Schematic depiction of the stimulus groups for Experiment 2. They were designed to manipulate topological variations between stimuli while controlling for local features, such as luminous flux, spatial-frequency components, terminators, etc. In the procedure, the no-change stimulus was contained in the first display and either the no-change, the nontopological-change, or the topological-change stimulus was presented in the second display.
Figure 3
 
Schematic depiction of the stimulus groups for Experiment 2. They were designed to manipulate topological variations between stimuli while controlling for local features, such as luminous flux, spatial-frequency components, terminators, etc. In the procedure, the no-change stimulus was contained in the first display and either the no-change, the nontopological-change, or the topological-change stimulus was presented in the second display.

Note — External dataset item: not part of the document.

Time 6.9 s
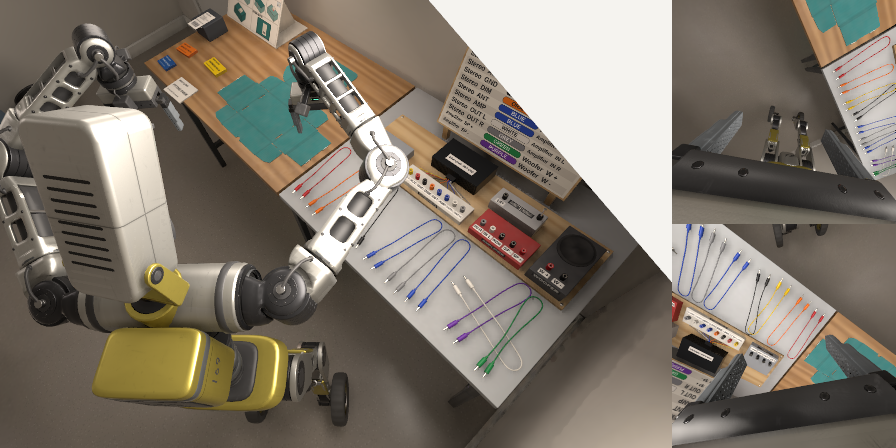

The hollow diamond versus the ring versus the crosslike symbol
The stimuli of the first memory array were hollow diamonds (Figure 3b). In the nontopological-change condition, the hollow diamonds changed to rings in the second memory array, and in the topological-change condition they changed to crosslike symbols (hereafter referred to as crosses). The ring and the hollow diamond each contain a hole, whereas the cross does not. The hollow diamond and the cross were oriented so their edges were parallel to each other, to eliminate the potential orientational cue. Meanwhile, this set of figures was also matched in terms of various nontopological factors: sloped edges and curvature (the hollow diamond and the cross were less different than the hollow diamond and the ring), spatial-frequency components, and luminous flux. 

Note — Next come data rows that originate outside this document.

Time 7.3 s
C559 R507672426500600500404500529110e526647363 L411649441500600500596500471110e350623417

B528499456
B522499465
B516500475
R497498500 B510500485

The S-like figure versus the disk versus the ring
This group of stimuli was designed to control luminous flux, spatial-frequency components, and other possible confounds of local features (Figure 3c). The S-like figure was scaled to approximate the area of the ring, and its shape was purposely made irregular to eliminate possible effects of subjective contours and other organizational factors (such as parallelism or similarity of length). As a consequence, the S-like figure and the ring differ in holes but are quite similar in local features—such as luminous flux, spatial-frequency components, perimeter length, and averaged edge crossings—in comparison to the disk. 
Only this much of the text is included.